As Hurricane Dean pounds Mexico, Texas search and rescue personnel have been ordered to stand down.
Texas Task Force 1 Director Bob McKee said either way team members were ready for the job at hand.
"We were very prepared, thankfully we did not have to call our services into play," McKee said.
More than 200 emergency responders with Texas Task Force 1 and Texas Task Force 2, plus other state rescue teams began their return Wednesday to College Station from San Antonio and Weslaco.
What was the largest coordinated assembly of emergency responders turned into an equal sized demobilization.
It was only a day and a half ago, that McKee and other officials
learned that Texas would be out of harm’s way.

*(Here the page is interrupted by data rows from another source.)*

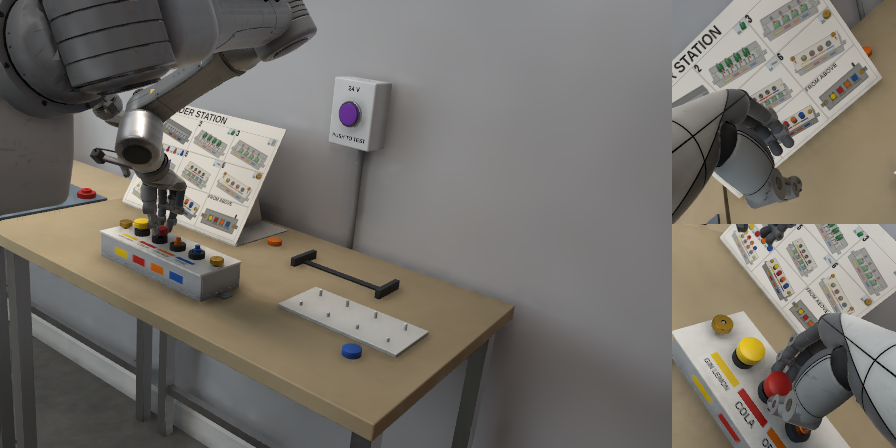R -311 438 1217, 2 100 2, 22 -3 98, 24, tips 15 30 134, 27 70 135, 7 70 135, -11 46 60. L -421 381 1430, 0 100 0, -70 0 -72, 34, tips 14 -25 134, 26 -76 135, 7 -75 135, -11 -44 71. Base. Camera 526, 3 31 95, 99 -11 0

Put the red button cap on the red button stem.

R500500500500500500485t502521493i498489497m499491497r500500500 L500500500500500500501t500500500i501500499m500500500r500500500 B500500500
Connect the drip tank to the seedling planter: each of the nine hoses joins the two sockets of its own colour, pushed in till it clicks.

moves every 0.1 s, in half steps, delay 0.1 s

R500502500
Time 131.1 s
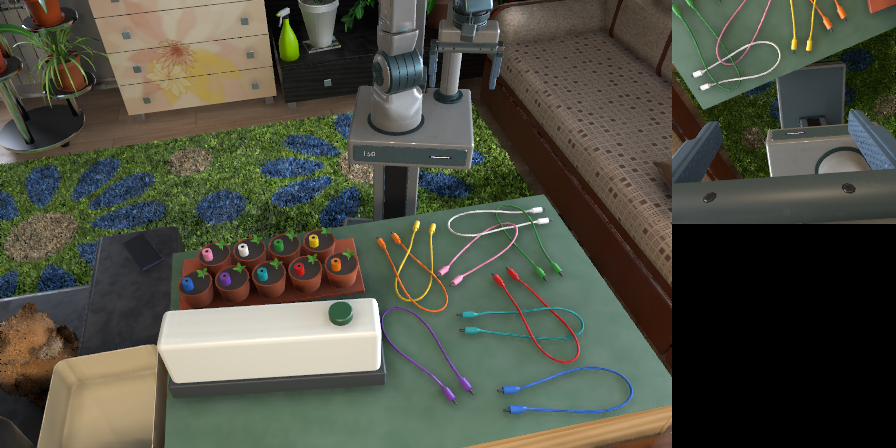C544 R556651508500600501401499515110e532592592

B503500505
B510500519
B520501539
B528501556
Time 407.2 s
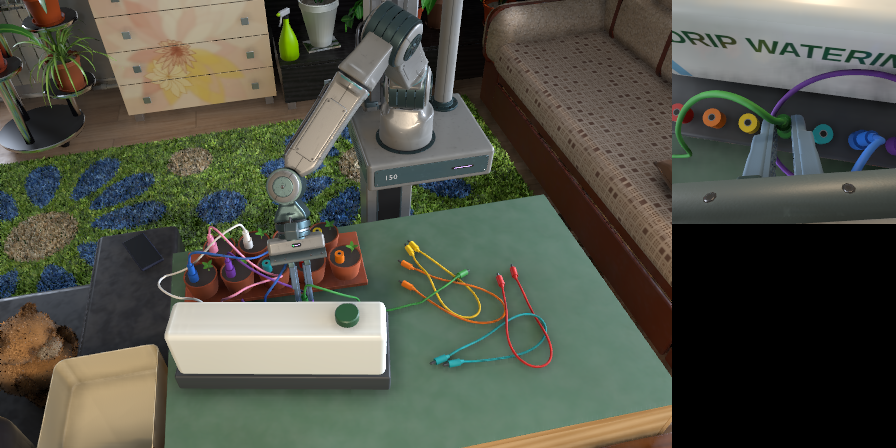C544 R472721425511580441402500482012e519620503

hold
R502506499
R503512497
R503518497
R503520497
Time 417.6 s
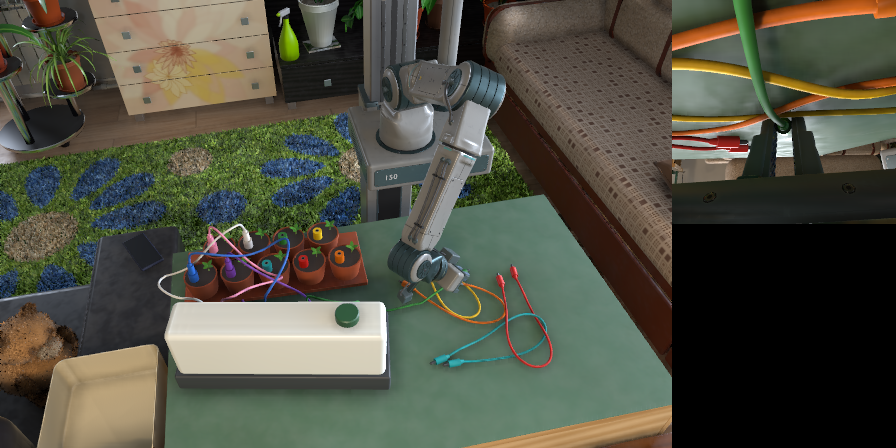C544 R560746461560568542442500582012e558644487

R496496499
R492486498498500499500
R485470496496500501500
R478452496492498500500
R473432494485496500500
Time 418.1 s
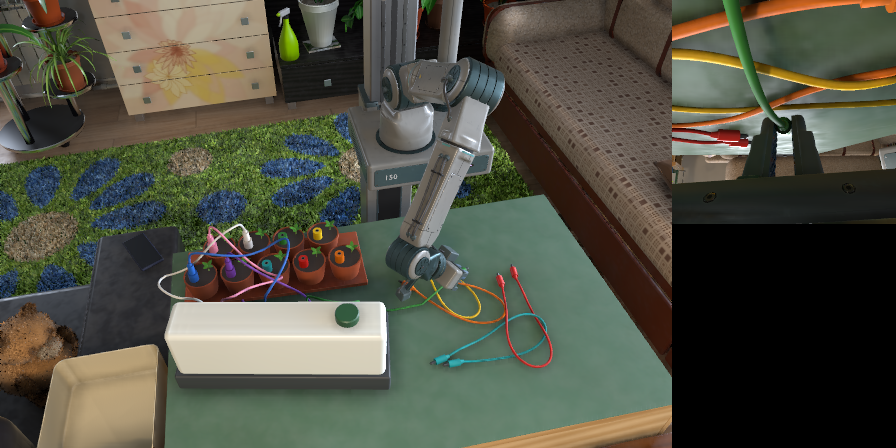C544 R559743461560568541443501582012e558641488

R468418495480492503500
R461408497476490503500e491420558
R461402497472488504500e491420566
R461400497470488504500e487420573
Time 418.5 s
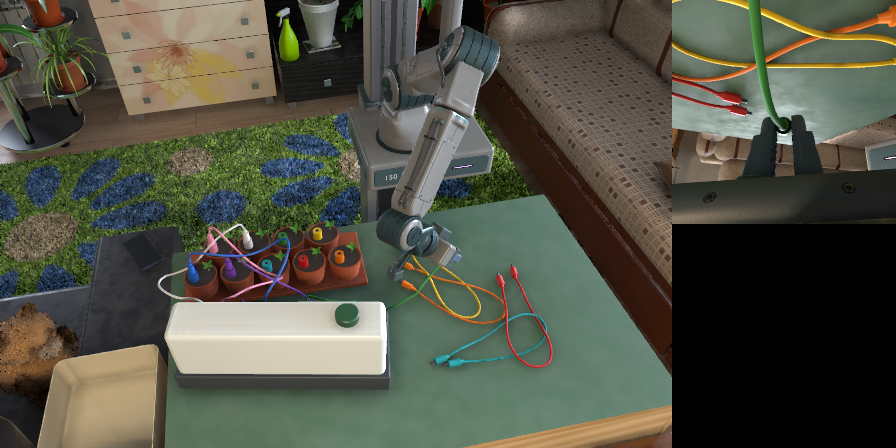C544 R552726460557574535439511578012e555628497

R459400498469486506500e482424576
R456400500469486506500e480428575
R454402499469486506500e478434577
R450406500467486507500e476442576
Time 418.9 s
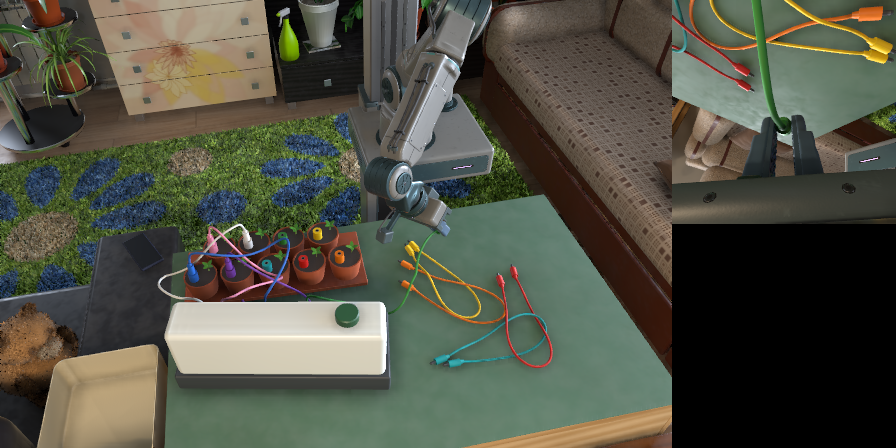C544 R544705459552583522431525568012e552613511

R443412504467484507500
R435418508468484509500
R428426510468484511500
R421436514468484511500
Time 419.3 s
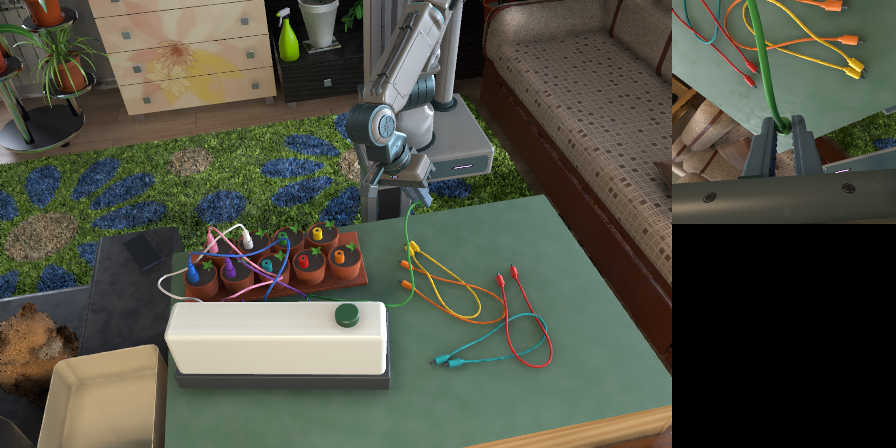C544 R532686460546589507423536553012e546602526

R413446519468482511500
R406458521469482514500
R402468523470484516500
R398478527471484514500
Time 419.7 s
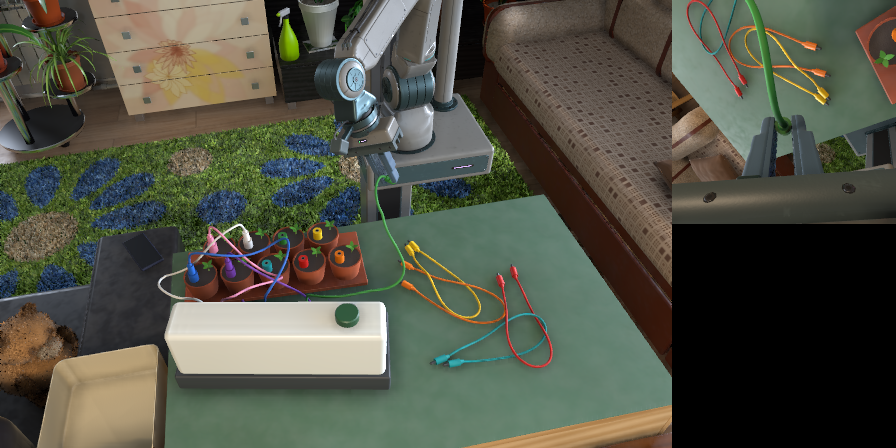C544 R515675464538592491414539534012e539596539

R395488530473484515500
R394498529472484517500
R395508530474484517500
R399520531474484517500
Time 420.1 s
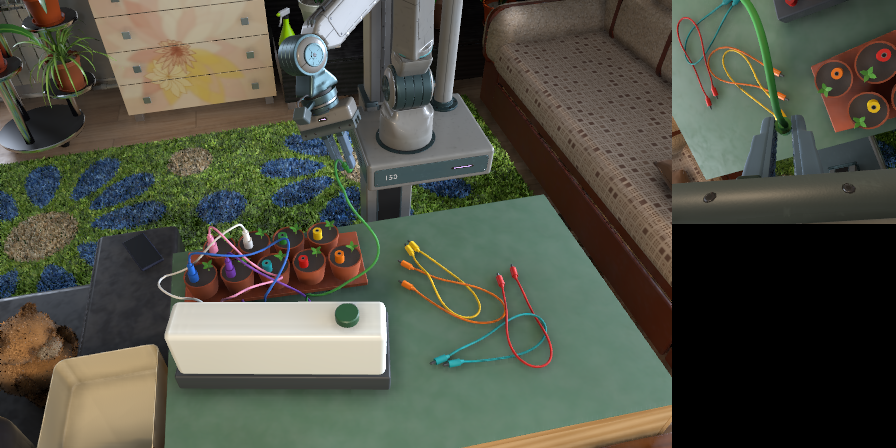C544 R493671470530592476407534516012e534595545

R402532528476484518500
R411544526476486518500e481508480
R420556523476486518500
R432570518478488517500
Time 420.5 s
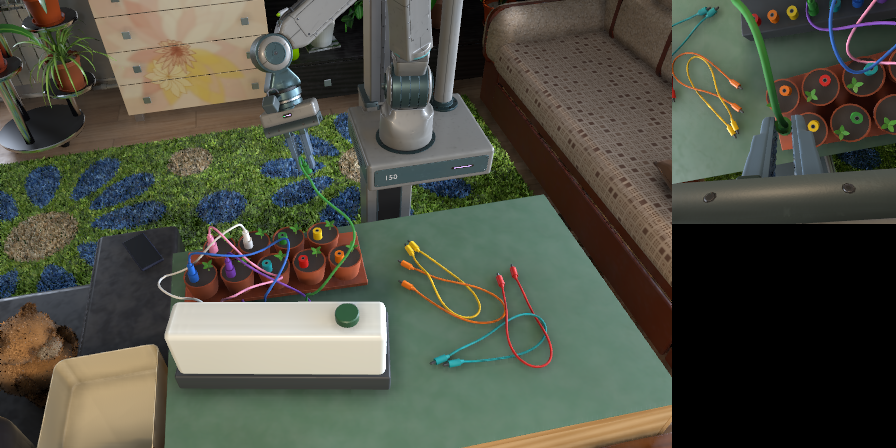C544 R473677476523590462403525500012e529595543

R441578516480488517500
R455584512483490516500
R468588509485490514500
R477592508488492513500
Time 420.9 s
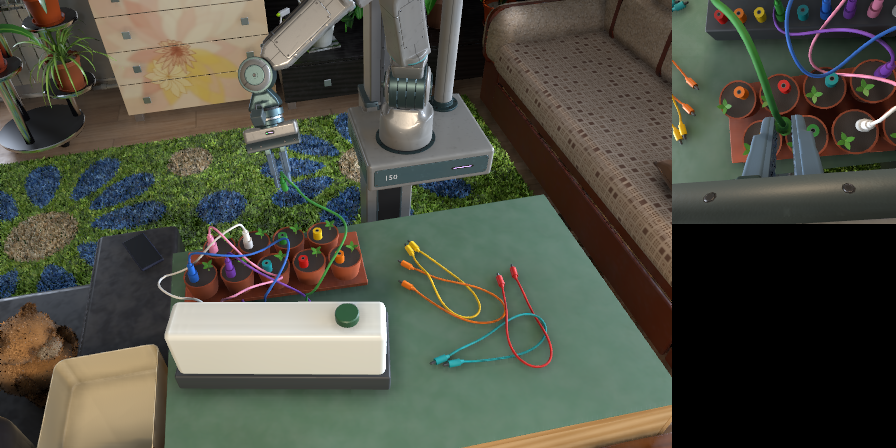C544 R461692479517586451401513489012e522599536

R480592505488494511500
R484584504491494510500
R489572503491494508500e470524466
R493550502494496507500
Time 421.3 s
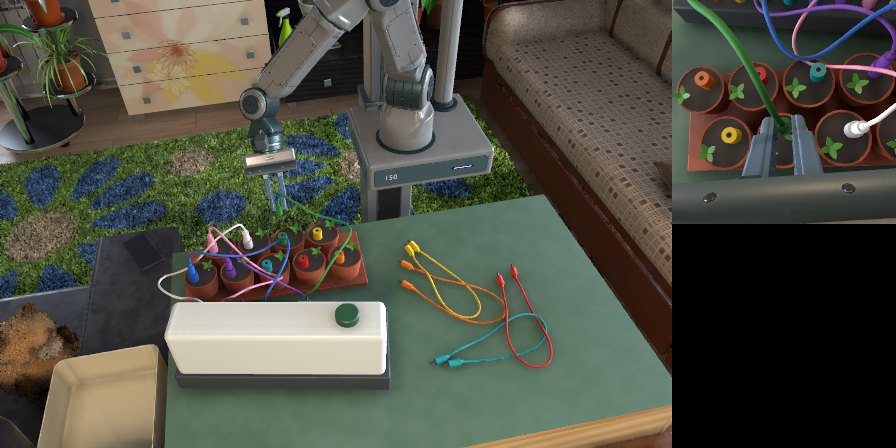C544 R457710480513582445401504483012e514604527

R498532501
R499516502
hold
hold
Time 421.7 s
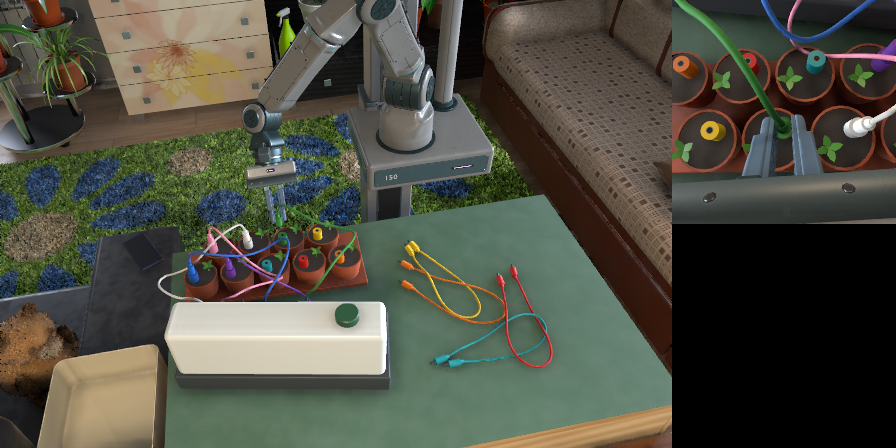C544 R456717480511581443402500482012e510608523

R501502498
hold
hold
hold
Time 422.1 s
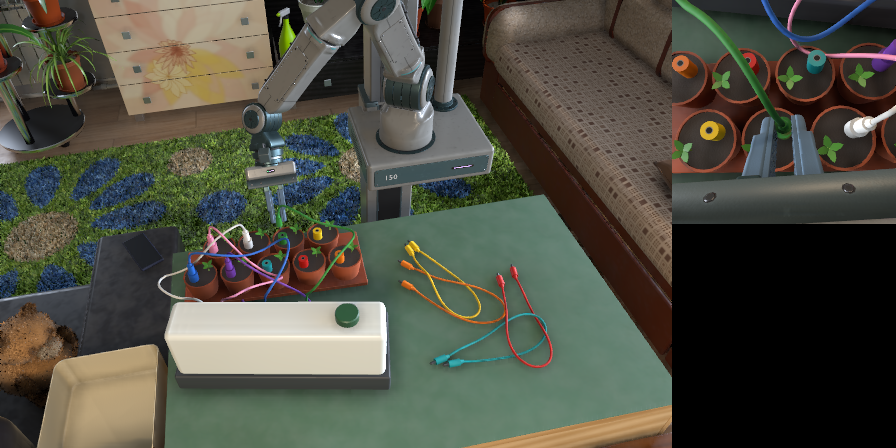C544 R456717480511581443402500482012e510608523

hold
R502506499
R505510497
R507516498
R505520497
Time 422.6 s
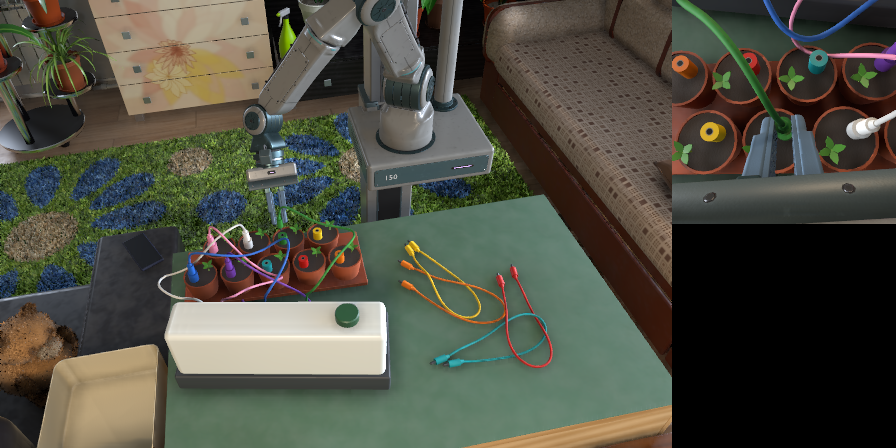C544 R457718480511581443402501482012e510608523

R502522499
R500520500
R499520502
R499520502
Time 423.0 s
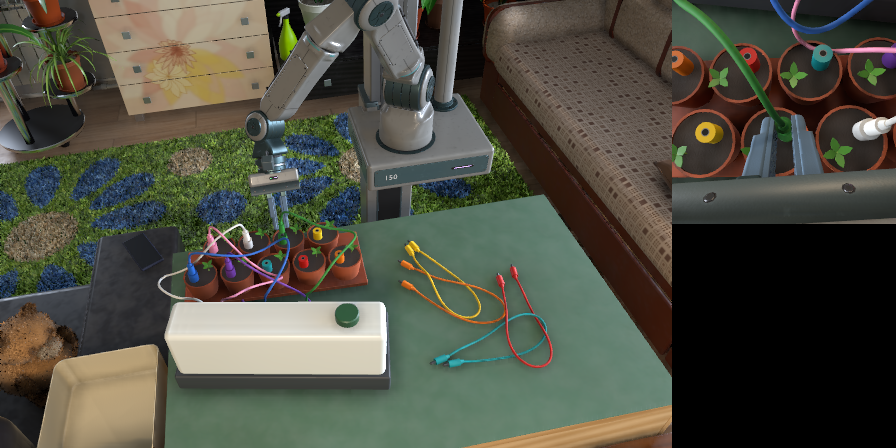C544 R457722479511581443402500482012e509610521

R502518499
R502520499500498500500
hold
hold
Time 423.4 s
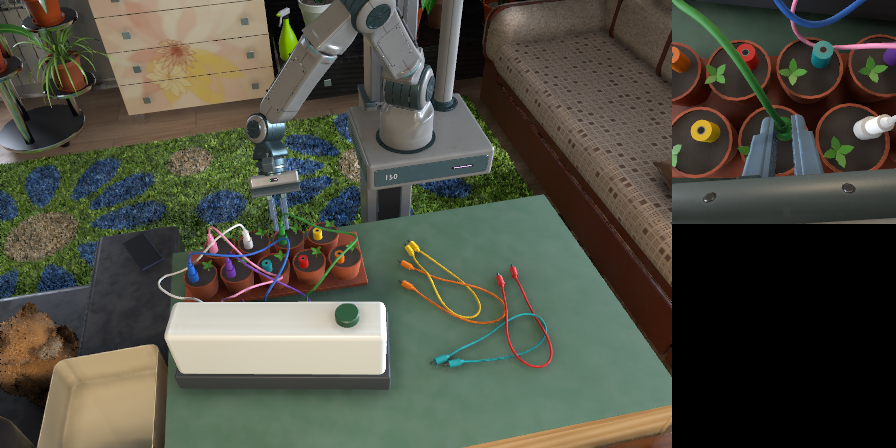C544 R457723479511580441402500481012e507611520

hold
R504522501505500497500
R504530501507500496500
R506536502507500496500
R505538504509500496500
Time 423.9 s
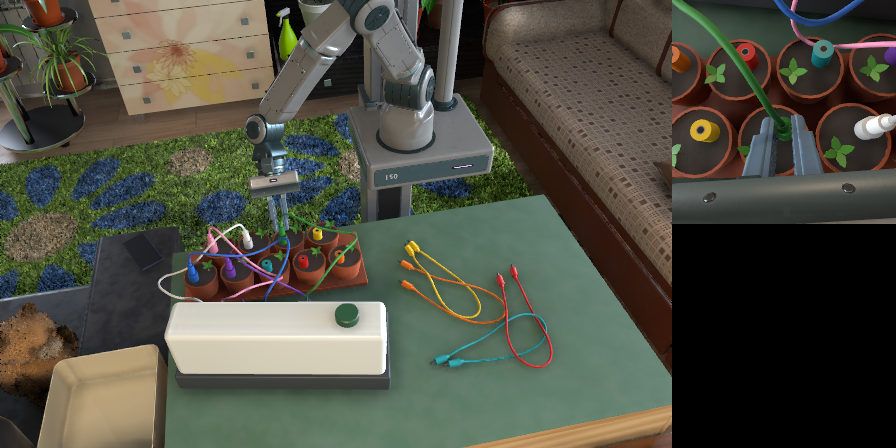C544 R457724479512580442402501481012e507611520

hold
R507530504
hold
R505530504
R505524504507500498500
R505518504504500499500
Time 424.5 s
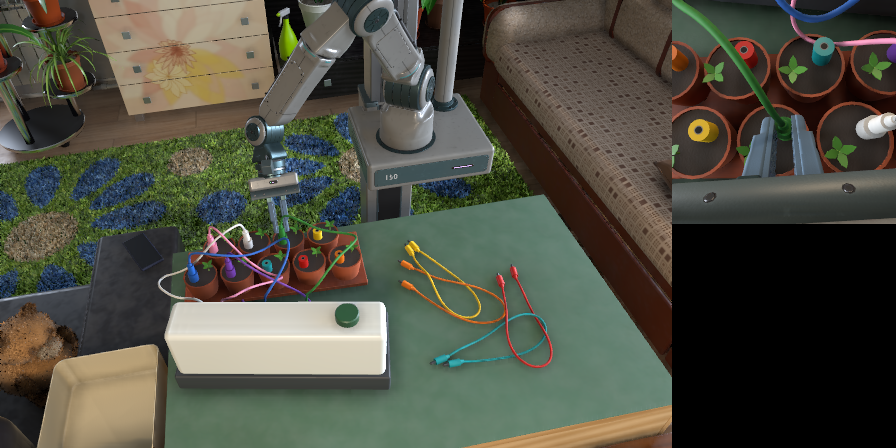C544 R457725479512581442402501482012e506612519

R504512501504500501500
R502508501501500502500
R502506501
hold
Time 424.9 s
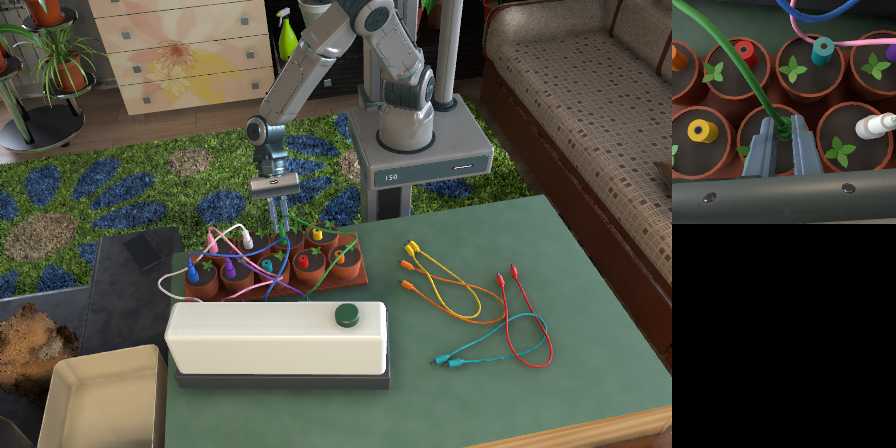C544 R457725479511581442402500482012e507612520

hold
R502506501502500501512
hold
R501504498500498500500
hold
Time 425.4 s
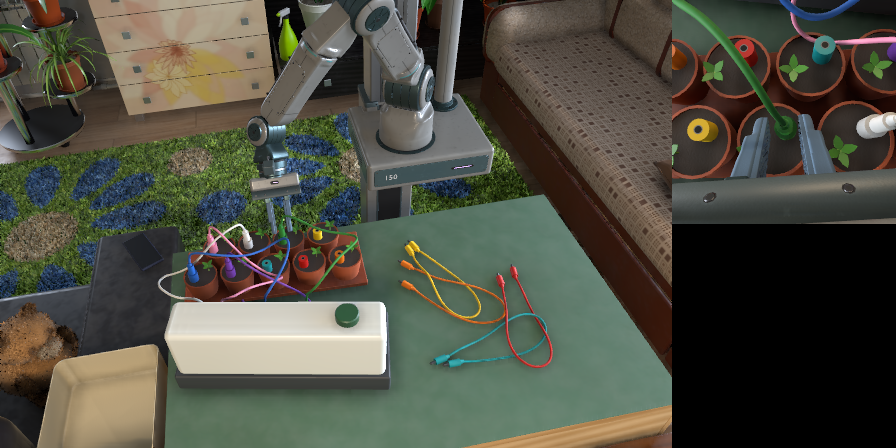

In wake of Hurricane Dean's potential McKee said state authorities thought it was wise not to take a wait and see approach.
They believed it was necessary to bring in a tremendous amount of manpower and equipment in a short time frame.
"It takes so long to spool those things up that if we were to wait to find out for sure it would be too late and people would be killed," McKee said.
The mobilization and deployment, however, were not in vain.
"In this case we had an opportunity to test the state's hurricane plan," McKee said.
Officials on the state and local levels were provided with a documented situation they can evaluate.
It demonstrated a real threat that had to be responded to in real time, with people's lives possibly at stake.
McKee said, at this point, it is too early to assess an estimate of just how much the mobilization and demobilization cost, but the state of Texas and possibly FEMA will be handling expenses.